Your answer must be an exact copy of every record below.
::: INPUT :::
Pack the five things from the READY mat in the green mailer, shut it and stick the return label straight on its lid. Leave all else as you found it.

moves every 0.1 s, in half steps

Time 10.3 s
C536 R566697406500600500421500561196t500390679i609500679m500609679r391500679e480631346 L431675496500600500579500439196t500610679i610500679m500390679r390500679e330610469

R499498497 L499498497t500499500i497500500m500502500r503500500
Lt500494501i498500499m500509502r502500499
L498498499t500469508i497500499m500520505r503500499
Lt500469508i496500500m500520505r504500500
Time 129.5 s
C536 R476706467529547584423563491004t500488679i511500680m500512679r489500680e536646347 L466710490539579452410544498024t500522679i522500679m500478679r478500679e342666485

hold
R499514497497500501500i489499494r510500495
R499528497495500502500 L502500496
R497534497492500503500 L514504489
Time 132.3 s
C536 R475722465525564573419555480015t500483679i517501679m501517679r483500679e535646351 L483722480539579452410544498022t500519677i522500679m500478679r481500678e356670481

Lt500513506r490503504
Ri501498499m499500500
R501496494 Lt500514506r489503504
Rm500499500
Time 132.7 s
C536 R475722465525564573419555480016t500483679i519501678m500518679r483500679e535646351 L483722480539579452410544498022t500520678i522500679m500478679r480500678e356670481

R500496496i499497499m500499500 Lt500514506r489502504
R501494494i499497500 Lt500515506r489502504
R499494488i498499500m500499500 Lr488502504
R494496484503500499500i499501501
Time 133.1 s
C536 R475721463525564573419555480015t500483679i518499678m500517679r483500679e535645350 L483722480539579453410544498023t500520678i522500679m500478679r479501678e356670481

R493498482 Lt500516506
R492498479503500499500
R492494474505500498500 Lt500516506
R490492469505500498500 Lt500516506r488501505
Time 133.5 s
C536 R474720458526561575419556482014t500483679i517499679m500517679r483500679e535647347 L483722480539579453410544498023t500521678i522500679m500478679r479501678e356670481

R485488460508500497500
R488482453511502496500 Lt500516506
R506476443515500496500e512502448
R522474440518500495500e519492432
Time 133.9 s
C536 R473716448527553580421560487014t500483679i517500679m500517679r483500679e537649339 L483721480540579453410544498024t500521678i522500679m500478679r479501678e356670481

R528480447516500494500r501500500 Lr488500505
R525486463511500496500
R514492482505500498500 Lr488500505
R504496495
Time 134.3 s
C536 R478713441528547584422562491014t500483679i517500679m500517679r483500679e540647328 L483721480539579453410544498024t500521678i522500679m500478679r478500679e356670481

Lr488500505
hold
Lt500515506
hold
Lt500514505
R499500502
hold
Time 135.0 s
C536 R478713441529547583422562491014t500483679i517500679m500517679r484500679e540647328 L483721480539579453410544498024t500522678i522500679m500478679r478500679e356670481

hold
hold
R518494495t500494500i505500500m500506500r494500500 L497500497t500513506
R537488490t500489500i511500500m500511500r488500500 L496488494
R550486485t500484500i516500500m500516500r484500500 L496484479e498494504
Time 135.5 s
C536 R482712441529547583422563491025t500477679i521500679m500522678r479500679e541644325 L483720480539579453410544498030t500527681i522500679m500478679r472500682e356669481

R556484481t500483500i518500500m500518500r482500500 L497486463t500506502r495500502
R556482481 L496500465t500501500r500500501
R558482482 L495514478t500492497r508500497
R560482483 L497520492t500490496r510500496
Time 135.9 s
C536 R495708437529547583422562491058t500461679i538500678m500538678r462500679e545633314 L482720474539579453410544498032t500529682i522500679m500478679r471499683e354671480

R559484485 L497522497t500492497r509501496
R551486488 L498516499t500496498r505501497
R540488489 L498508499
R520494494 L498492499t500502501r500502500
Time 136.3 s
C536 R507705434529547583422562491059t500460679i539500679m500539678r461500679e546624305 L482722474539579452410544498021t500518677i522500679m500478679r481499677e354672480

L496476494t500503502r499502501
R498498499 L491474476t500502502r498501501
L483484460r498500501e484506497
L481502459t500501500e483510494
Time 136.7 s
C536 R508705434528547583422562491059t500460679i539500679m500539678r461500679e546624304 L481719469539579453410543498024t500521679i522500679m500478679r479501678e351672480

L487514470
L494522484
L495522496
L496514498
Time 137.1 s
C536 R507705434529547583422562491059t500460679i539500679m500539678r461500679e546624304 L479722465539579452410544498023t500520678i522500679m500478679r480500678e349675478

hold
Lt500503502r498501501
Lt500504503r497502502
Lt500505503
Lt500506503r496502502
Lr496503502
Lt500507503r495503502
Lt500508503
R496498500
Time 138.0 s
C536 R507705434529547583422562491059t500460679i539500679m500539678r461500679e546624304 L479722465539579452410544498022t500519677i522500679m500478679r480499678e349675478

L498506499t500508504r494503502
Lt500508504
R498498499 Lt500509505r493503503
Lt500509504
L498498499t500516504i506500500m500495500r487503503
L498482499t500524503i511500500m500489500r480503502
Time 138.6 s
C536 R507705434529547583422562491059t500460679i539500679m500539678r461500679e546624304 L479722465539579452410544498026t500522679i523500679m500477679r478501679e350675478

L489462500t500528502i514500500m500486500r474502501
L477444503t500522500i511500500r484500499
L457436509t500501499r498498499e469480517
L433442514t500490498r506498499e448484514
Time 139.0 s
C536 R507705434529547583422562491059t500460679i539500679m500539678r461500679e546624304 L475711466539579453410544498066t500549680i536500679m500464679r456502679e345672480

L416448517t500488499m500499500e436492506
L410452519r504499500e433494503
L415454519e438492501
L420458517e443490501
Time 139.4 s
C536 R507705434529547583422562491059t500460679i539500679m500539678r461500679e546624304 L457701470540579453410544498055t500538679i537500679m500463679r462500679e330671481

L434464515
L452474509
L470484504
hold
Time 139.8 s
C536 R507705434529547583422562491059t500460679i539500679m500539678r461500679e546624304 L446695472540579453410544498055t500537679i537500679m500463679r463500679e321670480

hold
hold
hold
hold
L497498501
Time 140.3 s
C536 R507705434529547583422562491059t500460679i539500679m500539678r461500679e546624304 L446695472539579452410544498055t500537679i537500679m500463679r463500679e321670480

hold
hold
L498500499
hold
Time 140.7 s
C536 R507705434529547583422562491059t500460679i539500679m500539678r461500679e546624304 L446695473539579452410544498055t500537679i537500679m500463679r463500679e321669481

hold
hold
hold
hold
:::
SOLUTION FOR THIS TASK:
Pack the five things from the READY mat in the green mailer, shut it and stick the return label straight on its lid. Leave all else as you found it.

moves every 0.1 s, in half steps

Time 10.3 s
C536 R566697406500600500421500561196t500390679i609500679m500609679r391500679e480631346 L431675496500600500579500439196t500610679i610500679m500390679r390500679e330610469

R499498497 L499498497t500499500i497500500m500502500r503500500
Lt500494501i498500499m500509502r502500499
L498498499t500469508i497500499m500520505r503500499
Lt500469508i496500500m500520505r504500500
Time 129.5 s
C536 R476706467529547584423563491004t500488679i511500680m500512679r489500680e536646347 L466710490539579452410544498024t500522679i522500679m500478679r478500679e342666485

hold
R499514497497500501500i489499494r510500495
R499528497495500502500 L502500496
R497534497492500503500 L514504489
Time 132.3 s
C536 R475722465525564573419555480015t500483679i517501679m501517679r483500679e535646351 L483722480539579452410544498022t500519677i522500679m500478679r481500678e356670481

Lt500513506r490503504
Ri501498499m499500500
R501496494 Lt500514506r489503504
Rm500499500
Time 132.7 s
C536 R475722465525564573419555480016t500483679i519501678m500518679r483500679e535646351 L483722480539579452410544498022t500520678i522500679m500478679r480500678e356670481

R500496496i499497499m500499500 Lt500514506r489502504
R501494494i499497500 Lt500515506r489502504
R499494488i498499500m500499500 Lr488502504
R494496484503500499500i499501501
Time 133.1 s
C536 R475721463525564573419555480015t500483679i518499678m500517679r483500679e535645350 L483722480539579453410544498023t500520678i522500679m500478679r479501678e356670481

R493498482 Lt500516506
R492498479503500499500
R492494474505500498500 Lt500516506
R490492469505500498500 Lt500516506r488501505
Time 133.5 s
C536 R474720458526561575419556482014t500483679i517499679m500517679r483500679e535647347 L483722480539579453410544498023t500521678i522500679m500478679r479501678e356670481

R485488460508500497500
R488482453511502496500 Lt500516506
R506476443515500496500e512502448
R522474440518500495500e519492432
Time 133.9 s
C536 R473716448527553580421560487014t500483679i517500679m500517679r483500679e537649339 L483721480540579453410544498024t500521678i522500679m500478679r479501678e356670481

R528480447516500494500r501500500 Lr488500505
R525486463511500496500
R514492482505500498500 Lr488500505
R504496495
Time 134.3 s
C536 R478713441528547584422562491014t500483679i517500679m500517679r483500679e540647328 L483721480539579453410544498024t500521678i522500679m500478679r478500679e356670481

Lr488500505
hold
Lt500515506
hold
Lt500514505
R499500502
hold
Time 135.0 s
C536 R478713441529547583422562491014t500483679i517500679m500517679r484500679e540647328 L483721480539579453410544498024t500522678i522500679m500478679r478500679e356670481

hold
hold
R518494495t500494500i505500500m500506500r494500500 L497500497t500513506
R537488490t500489500i511500500m500511500r488500500 L496488494
R550486485t500484500i516500500m500516500r484500500 L496484479e498494504
Time 135.5 s
C536 R482712441529547583422563491025t500477679i521500679m500522678r479500679e541644325 L483720480539579453410544498030t500527681i522500679m500478679r472500682e356669481

R556484481t500483500i518500500m500518500r482500500 L497486463t500506502r495500502
R556482481 L496500465t500501500r500500501
R558482482 L495514478t500492497r508500497
R560482483 L497520492t500490496r510500496
Time 135.9 s
C536 R495708437529547583422562491058t500461679i538500678m500538678r462500679e545633314 L482720474539579453410544498032t500529682i522500679m500478679r471499683e354671480

R559484485 L497522497t500492497r509501496
R551486488 L498516499t500496498r505501497
R540488489 L498508499
R520494494 L498492499t500502501r500502500
Time 136.3 s
C536 R507705434529547583422562491059t500460679i539500679m500539678r461500679e546624305 L482722474539579452410544498021t500518677i522500679m500478679r481499677e354672480

L496476494t500503502r499502501
R498498499 L491474476t500502502r498501501
L483484460r498500501e484506497
L481502459t500501500e483510494
Time 136.7 s
C536 R508705434528547583422562491059t500460679i539500679m500539678r461500679e546624304 L481719469539579453410543498024t500521679i522500679m500478679r479501678e351672480

L487514470
L494522484
L495522496
L496514498
Time 137.1 s
C536 R507705434529547583422562491059t500460679i539500679m500539678r461500679e546624304 L479722465539579452410544498023t500520678i522500679m500478679r480500678e349675478

hold
Lt500503502r498501501
Lt500504503r497502502
Lt500505503
Lt500506503r496502502
Lr496503502
Lt500507503r495503502
Lt500508503
R496498500
Time 138.0 s
C536 R507705434529547583422562491059t500460679i539500679m500539678r461500679e546624304 L479722465539579452410544498022t500519677i522500679m500478679r480499678e349675478

L498506499t500508504r494503502
Lt500508504
R498498499 Lt500509505r493503503
Lt500509504
L498498499t500516504i506500500m500495500r487503503
L498482499t500524503i511500500m500489500r480503502
Time 138.6 s
C536 R507705434529547583422562491059t500460679i539500679m500539678r461500679e546624304 L479722465539579452410544498026t500522679i523500679m500477679r478501679e350675478

L489462500t500528502i514500500m500486500r474502501
L477444503t500522500i511500500r484500499
L457436509t500501499r498498499e469480517
L433442514t500490498r506498499e448484514
Time 139.0 s
C536 R507705434529547583422562491059t500460679i539500679m500539678r461500679e546624304 L475711466539579453410544498066t500549680i536500679m500464679r456502679e345672480

L416448517t500488499m500499500e436492506
L410452519r504499500e433494503
L415454519e438492501
L420458517e443490501
Time 139.4 s
C536 R507705434529547583422562491059t500460679i539500679m500539678r461500679e546624304 L457701470540579453410544498055t500538679i537500679m500463679r462500679e330671481

L434464515
L452474509
L470484504
hold
Time 139.8 s
C536 R507705434529547583422562491059t500460679i539500679m500539678r461500679e546624304 L446695472540579453410544498055t500537679i537500679m500463679r463500679e321670480

hold
hold
hold
hold
L497498501
Time 140.3 s
C536 R507705434529547583422562491059t500460679i539500679m500539678r461500679e546624304 L446695472539579452410544498055t500537679i537500679m500463679r463500679e321670480

hold
hold
L498500499
hold
Time 140.7 s
C536 R507705434529547583422562491059t500460679i539500679m500539678r461500679e546624304 L446695473539579452410544498055t500537679i537500679m500463679r463500679e321669481

hold
hold
hold
hold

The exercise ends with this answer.